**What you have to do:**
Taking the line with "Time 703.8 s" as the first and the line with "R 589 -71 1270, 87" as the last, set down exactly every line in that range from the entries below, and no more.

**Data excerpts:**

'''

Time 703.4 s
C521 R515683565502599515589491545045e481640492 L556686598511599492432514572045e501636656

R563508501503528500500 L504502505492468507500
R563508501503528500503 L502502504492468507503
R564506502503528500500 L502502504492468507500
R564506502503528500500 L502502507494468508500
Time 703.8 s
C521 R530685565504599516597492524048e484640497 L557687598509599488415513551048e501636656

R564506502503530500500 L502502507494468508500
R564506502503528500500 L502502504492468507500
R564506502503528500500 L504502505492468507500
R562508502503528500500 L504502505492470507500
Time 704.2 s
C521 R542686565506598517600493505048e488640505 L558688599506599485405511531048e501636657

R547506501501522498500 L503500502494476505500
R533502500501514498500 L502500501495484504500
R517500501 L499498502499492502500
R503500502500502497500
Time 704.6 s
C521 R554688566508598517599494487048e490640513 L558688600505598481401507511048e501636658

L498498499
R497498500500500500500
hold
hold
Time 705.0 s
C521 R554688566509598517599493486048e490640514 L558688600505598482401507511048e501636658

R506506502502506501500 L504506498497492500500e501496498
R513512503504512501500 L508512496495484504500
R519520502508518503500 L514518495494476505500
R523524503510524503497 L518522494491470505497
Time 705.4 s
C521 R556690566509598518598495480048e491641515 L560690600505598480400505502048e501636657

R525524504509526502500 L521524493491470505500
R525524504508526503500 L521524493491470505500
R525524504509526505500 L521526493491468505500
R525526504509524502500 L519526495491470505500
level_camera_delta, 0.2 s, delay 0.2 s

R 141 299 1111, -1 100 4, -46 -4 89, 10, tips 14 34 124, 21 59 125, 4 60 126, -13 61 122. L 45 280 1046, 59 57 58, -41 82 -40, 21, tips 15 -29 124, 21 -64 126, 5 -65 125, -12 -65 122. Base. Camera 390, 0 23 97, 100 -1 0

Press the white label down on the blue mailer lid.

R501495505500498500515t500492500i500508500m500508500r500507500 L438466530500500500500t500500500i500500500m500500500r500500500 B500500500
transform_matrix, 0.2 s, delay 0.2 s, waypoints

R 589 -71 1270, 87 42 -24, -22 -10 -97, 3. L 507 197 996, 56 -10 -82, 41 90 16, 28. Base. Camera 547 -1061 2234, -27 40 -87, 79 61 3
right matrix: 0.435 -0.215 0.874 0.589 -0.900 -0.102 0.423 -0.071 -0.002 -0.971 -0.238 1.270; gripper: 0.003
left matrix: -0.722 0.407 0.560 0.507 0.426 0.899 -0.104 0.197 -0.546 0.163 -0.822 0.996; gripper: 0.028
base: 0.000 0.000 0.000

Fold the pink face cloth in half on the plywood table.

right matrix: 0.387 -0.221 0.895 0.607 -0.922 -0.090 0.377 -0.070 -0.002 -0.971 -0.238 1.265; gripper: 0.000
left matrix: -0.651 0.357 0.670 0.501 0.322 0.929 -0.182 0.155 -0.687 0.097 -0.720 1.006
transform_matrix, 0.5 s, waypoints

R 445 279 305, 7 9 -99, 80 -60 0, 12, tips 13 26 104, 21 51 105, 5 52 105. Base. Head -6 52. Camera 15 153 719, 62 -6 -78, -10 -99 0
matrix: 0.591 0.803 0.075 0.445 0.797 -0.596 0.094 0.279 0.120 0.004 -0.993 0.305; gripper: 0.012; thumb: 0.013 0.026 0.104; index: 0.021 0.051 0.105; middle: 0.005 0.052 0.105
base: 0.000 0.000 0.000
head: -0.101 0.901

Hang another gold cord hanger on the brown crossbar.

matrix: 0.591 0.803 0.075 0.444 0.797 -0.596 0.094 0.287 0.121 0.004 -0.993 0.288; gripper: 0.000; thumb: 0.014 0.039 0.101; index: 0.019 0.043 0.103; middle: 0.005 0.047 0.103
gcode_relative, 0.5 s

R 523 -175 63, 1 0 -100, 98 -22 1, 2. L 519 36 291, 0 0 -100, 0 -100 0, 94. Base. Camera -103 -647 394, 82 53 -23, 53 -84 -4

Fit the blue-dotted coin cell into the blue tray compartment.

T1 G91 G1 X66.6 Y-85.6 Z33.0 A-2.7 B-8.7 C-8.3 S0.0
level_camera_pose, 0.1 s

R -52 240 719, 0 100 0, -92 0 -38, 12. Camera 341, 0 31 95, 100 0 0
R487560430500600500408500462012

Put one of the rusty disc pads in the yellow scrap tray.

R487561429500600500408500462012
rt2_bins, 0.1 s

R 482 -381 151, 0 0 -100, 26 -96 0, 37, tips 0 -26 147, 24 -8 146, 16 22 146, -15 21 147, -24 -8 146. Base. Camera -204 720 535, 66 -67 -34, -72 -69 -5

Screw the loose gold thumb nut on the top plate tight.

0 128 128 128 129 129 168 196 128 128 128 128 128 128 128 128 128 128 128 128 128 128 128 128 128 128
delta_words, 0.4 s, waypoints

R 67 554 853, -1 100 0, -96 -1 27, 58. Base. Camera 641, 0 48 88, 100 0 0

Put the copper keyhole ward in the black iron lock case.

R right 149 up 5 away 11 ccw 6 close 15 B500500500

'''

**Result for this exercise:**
Time 703.8 s
C521 R530685565504599516597492524048e484640497 L557687598509599488415513551048e501636656

R564506502503530500500 L502502507494468508500
R564506502503528500500 L502502504492468507500
R564506502503528500500 L504502505492468507500
R562508502503528500500 L504502505492470507500
Time 704.2 s
C521 R542686565506598517600493505048e488640505 L558688599506599485405511531048e501636657

R547506501501522498500 L503500502494476505500
R533502500501514498500 L502500501495484504500
R517500501 L499498502499492502500
R503500502500502497500
Time 704.6 s
C521 R554688566508598517599494487048e490640513 L558688600505598481401507511048e501636658

L498498499
R497498500500500500500
hold
hold
Time 705.0 s
C521 R554688566509598517599493486048e490640514 L558688600505598482401507511048e501636658

R506506502502506501500 L504506498497492500500e501496498
R513512503504512501500 L508512496495484504500
R519520502508518503500 L514518495494476505500
R523524503510524503497 L518522494491470505497
Time 705.4 s
C521 R556690566509598518598495480048e491641515 L560690600505598480400505502048e501636657

R525524504509526502500 L521524493491470505500
R525524504508526503500 L521524493491470505500
R525524504509526505500 L521526493491468505500
R525526504509524502500 L519526495491470505500
level_camera_delta, 0.2 s, delay 0.2 s

R 141 299 1111, -1 100 4, -46 -4 89, 10, tips 14 34 124, 21 59 125, 4 60 126, -13 61 122. L 45 280 1046, 59 57 58, -41 82 -40, 21, tips 15 -29 124, 21 -64 126, 5 -65 125, -12 -65 122. Base. Camera 390, 0 23 97, 100 -1 0

Press the white label down on the blue mailer lid.

R501495505500498500515t500492500i500508500m500508500r500507500 L438466530500500500500t500500500i500500500m500500500r500500500 B500500500
transform_matrix, 0.2 s, delay 0.2 s, waypoints

R 589 -71 1270, 87 42 -24, -22 -10 -97, 3. L 507 197 996, 56 -10 -82, 41 90 16, 28. Base. Camera 547 -1061 2234, -27 40 -87, 79 61 3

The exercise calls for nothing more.